Un accordéoniste joue des petits airs de Paris la canaille en tournant autour de la vendeuse de saucisses-moutarde. Un localier de Ouest-France, le grand journal régional, est sur les nerfs: «Depuis lundi, Rennes (siège du quotidien) me demande une page entière tous les jours, je n’ai jamais écrit autant de ma vie, même quand on célèbre le débarquement de Normandie».

Sous la tente de l’accueil des invités, maires, sénateurs, sous-préfets, colonels de gendarmerie et amis des enseignes Carrefour, Banette, Antargaz et des semences RAGT se pressent pour obtenir le badge accordant le droit d’accéder au «village départ». Où l’on peut croiser des anciens champions comme Raymond Poulidor, Greg Lemond ou Bernard Thévenet et plein d’autres gens vus à la télé. Ainsi que le barbier officiel du Tour, qui rase les coureurs à l’ancienne (avec coupe-chou, espèce de lame courbée).

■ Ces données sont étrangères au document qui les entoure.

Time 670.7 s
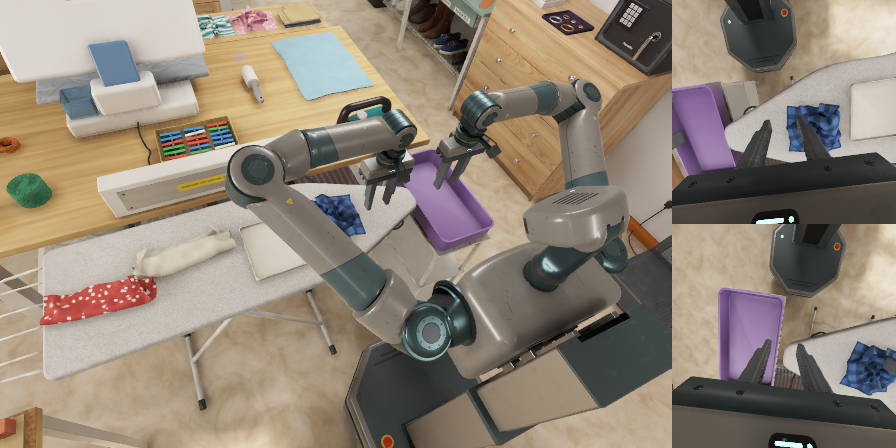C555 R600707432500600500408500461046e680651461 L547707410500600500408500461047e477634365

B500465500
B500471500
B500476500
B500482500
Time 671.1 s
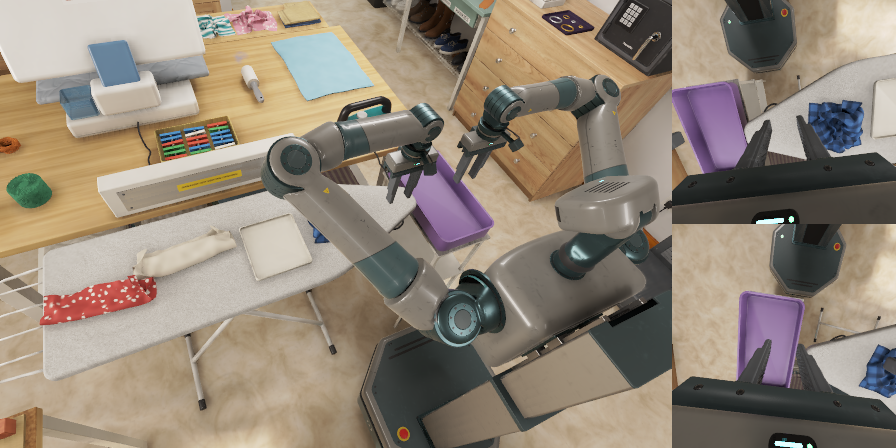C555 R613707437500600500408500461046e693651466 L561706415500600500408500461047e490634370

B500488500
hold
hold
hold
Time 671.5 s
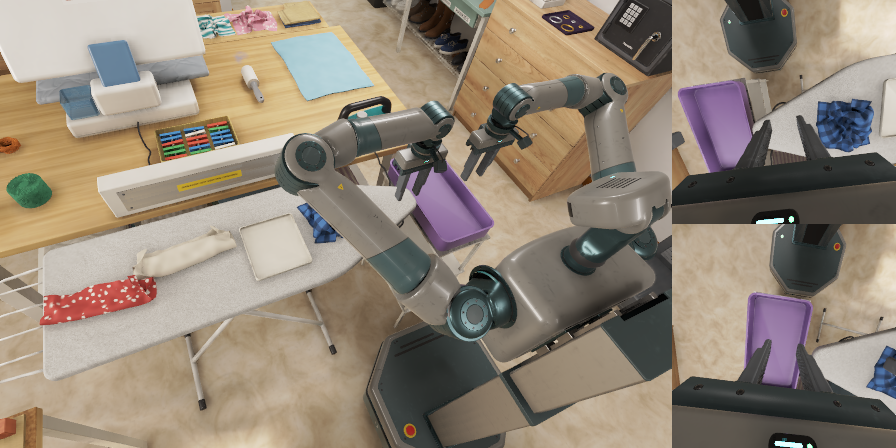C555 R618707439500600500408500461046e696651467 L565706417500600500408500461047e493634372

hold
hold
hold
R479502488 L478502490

Aussi rôdé qu’il soit, le Tour de France (102 ans d’âge) connaît des accrocs. Ce matin-là, ce sont les accréditations des journalistes qui ont disparu. Manu, 17 ans de Tour, employé d’Amaury Sport (ASO), la société organisatrice, a son explication : «Le Tour n’échappe pas au code du travail. Après six journées de boulot, on doit se reposer 24 h. Même les commentateurs de France Télévision doivent se plier. Et ça fout une m… ! » Manu avait raison : le responsable des «accrédits» est en journée off et nul ne sait dans quel hôtel il dort. «Il est peut-être parti voir la mer» rigole un reporter belge.

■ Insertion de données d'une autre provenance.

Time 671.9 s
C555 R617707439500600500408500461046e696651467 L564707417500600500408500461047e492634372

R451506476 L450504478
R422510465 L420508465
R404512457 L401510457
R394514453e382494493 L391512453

A 10h15, les précieux sésames surgissent par miracle. Mais trop tardivement pour les journalistes qui voulaient partir avant la caravane publicitaire. Déjà, celle-ci se met en route, deux heures avant le peloton. Cortège de 12 km, de 160 véhicules, 600 personnes, 34 marques et 14 millions de menus objets en tout, lancés aux spectateurs. C’est Henri Desgrange, le patron du Tour dans les années trente, qui a eu l’idée d’appeler les enseignes à participer à une caravane publicitaire pour remplir les caisses de la course. Il paraît qu’un spectateur sur deux (ils sont en tout 15 millions à regarder passer le Tour) vient pour la fameuse caravane. Eric Fottoriro, écrivain, journaliste et cette année consultant de France Télévision, l’a joliment baptisée «signe avant-coureur».

On rencontre Gilles adossé au panneau Camembert, du nom du hameau de 200 âmes d’à côté, et patrie du célèbre fromage inventé ici en 1791 par Marie Harel. Gilles a 64 ans, est venu de Lisieux exprès pour ses petits-enfants qui voulaient «des souvenirs». Mission accomplie. Il ouvre une besace aux couleurs d’une marque de frites surgelées et en sort des crayons Bic, des madeleines, des ballons, des bonbons Haribo. Tactique de Gilles : tenter de trouver un coin isolé, «ce qui concentre les dames des marques sur moi».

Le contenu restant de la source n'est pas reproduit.